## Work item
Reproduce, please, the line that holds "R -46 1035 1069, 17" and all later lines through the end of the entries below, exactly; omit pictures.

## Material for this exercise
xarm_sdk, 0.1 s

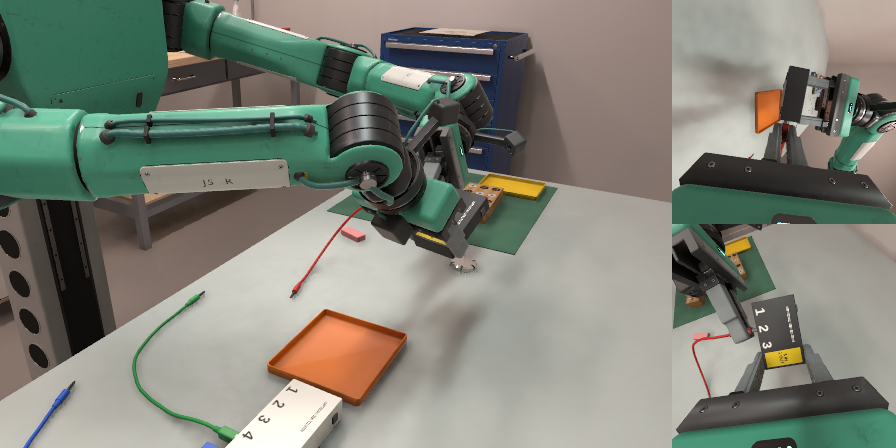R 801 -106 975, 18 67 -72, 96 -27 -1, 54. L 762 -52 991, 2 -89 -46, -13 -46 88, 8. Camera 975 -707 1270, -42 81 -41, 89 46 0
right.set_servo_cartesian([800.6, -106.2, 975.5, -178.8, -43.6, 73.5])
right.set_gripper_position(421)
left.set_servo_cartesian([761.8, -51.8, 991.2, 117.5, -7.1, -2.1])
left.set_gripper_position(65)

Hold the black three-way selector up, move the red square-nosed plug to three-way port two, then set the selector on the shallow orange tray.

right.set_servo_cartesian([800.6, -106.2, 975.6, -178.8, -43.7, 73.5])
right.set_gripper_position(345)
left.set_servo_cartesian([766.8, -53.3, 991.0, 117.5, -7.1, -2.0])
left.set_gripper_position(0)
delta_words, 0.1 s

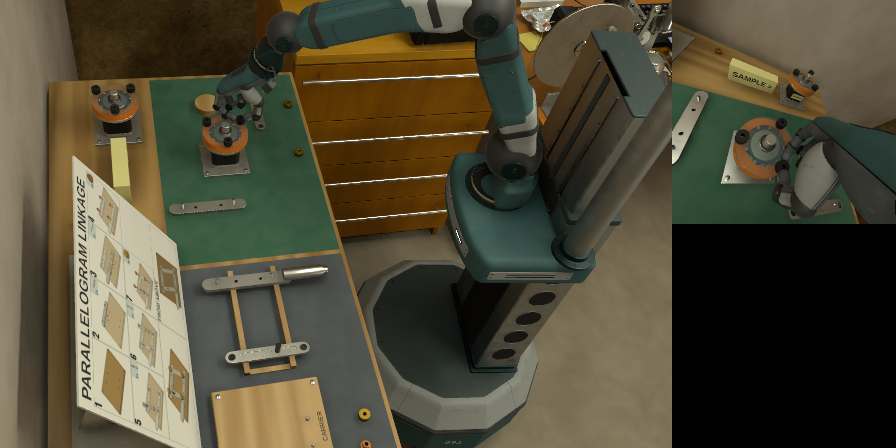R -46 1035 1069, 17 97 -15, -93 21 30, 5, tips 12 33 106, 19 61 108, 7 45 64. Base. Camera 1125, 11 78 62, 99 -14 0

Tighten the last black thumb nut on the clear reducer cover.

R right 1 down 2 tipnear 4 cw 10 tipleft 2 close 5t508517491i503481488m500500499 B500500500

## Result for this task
R -46 1035 1069, 17 97 -15, -93 21 30, 5, tips 12 33 106, 19 61 108, 7 45 64. Base. Camera 1125, 11 78 62, 99 -14 0

Tighten the last black thumb nut on the clear reducer cover.

R right 1 down 2 tipnear 4 cw 10 tipleft 2 close 5t508517491i503481488m500500499 B500500500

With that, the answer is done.